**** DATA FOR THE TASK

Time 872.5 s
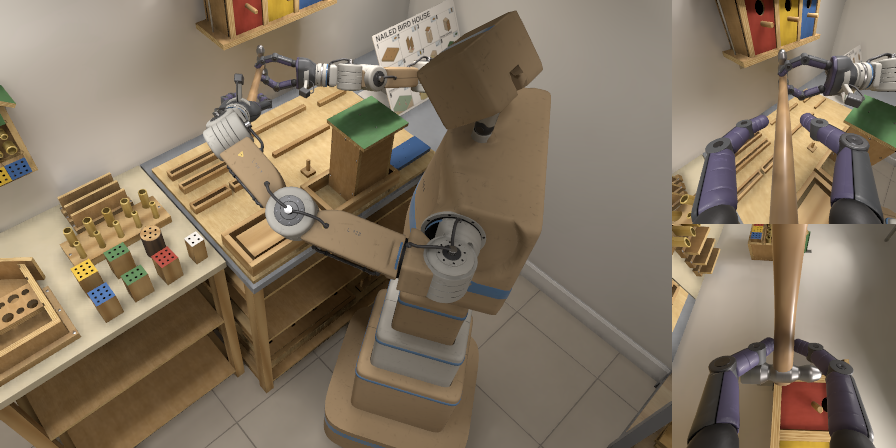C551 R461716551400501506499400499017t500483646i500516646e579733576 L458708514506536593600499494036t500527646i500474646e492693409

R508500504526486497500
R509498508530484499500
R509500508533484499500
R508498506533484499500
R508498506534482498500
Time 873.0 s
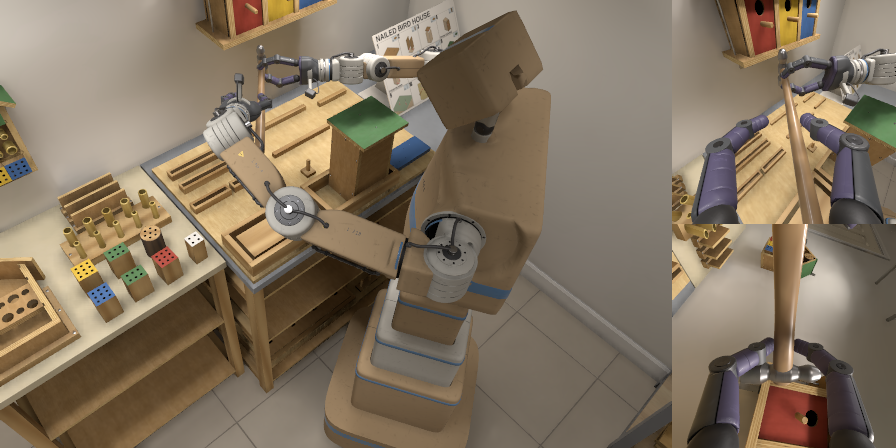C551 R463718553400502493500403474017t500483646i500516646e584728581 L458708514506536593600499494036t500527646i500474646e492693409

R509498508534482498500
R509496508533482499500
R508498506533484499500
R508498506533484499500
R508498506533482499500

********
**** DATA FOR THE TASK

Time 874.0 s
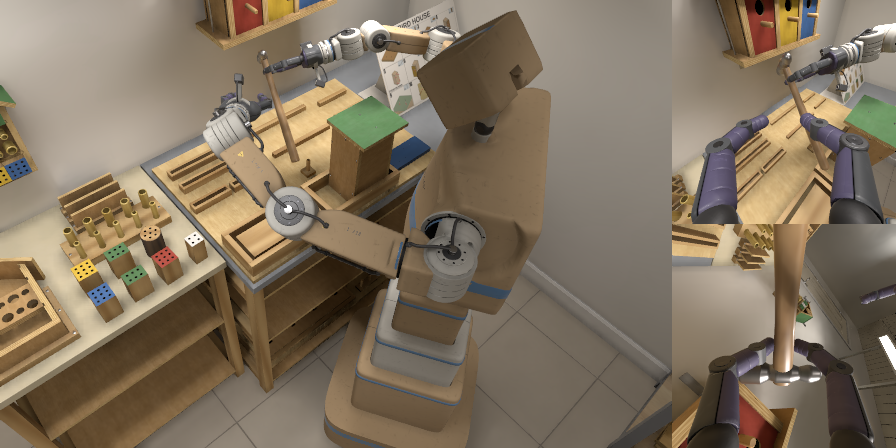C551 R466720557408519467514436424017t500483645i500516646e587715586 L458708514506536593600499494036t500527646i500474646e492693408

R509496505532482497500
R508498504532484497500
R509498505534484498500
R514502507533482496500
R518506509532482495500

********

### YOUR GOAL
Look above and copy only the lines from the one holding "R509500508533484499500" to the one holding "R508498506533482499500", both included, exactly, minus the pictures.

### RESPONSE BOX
R509500508533484499500
R508498506533484499500
R508498506534482498500
Time 873.0 s
C551 R463718553400502493500403474017t500483646i500516646e584728581 L458708514506536593600499494036t500527646i500474646e492693409

R509498508534482498500
R509496508533482499500
R508498506533484499500
R508498506533484499500
R508498506533482499500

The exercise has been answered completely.